Regulatory and Compliance Issues in Edge Computing

Edge computing introduces a regulatory dimension that might initially appear less intimidating. For instance, the platform receives a text file instructing a scanner in a gas monitoring network in Australia to measure carbon monoxide levels. The platform forwards this message and, moments later, receives a message in reply—in this case, a message with the measurement results from the scanner. This interaction adheres to the system’s requirements and regulatory constraints. The physical location of the scanner can be disregarded except during emergencies, when additional information will be requested for business continuity purposes.
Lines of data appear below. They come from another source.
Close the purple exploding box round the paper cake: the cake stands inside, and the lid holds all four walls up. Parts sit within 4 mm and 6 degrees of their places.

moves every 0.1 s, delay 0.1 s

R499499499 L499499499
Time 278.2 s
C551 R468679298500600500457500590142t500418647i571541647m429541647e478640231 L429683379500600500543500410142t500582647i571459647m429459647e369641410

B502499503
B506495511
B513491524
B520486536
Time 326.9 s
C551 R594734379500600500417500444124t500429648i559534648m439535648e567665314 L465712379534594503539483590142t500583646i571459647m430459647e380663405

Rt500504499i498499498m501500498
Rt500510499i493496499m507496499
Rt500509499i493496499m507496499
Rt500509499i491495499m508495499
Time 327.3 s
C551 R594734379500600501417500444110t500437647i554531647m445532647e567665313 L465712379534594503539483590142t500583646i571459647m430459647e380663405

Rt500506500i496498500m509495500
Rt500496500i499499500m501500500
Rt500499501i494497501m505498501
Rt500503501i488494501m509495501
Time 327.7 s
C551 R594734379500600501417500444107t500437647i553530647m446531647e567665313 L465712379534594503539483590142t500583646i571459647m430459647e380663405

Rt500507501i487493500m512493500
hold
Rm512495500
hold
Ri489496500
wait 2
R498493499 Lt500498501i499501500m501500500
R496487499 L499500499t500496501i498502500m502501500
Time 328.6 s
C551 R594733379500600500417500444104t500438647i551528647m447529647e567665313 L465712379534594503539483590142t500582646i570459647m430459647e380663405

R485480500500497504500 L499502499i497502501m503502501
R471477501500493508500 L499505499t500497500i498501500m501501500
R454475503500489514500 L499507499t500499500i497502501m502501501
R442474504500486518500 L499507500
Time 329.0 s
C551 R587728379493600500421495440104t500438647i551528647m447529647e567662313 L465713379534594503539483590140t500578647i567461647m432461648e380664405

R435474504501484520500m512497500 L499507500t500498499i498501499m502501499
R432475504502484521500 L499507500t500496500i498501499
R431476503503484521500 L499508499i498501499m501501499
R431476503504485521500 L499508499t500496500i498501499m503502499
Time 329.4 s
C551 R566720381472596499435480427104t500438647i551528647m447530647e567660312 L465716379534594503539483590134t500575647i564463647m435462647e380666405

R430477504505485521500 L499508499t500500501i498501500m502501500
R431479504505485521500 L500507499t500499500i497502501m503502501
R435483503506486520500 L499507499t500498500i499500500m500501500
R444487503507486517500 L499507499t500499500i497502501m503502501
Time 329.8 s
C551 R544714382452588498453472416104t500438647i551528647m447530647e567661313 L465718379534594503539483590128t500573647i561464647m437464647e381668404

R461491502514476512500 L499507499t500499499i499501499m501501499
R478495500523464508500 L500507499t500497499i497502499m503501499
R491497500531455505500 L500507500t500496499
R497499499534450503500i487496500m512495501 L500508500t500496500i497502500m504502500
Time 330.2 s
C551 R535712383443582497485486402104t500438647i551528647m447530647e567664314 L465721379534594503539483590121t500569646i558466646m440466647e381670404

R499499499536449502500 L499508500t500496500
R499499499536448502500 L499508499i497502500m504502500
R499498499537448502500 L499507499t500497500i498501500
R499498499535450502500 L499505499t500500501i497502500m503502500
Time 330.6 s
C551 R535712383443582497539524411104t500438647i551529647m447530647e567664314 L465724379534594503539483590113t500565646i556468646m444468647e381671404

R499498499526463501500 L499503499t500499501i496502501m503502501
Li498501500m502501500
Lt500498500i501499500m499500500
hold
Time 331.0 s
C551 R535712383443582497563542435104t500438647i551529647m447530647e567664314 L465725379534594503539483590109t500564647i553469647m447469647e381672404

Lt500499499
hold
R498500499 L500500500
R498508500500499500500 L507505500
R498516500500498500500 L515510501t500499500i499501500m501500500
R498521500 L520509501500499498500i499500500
Conversely, a regulatory file transmitted in a similar manner to a scanner located in the United States receives a location-specific reply. This barrier stems from additional regulatory demands that require awareness of the device’s location to either deny the transmission or impose stricter filtering before the data reaches the intended destination. Such considerations are typical for equipment deployed offshore for drilling and exploration activities. From a regulatory standpoint, these devices that produce data are analogous to manufacturing plants for hazardous materials.

Organizations that adapt early will have a clear advantage in delivering the seamless, high-performance experiences users demand. Partnering with innovators in the space, such as Minterminds innovative software solution provider, can help firms future-proof their apps with edge-ready designs.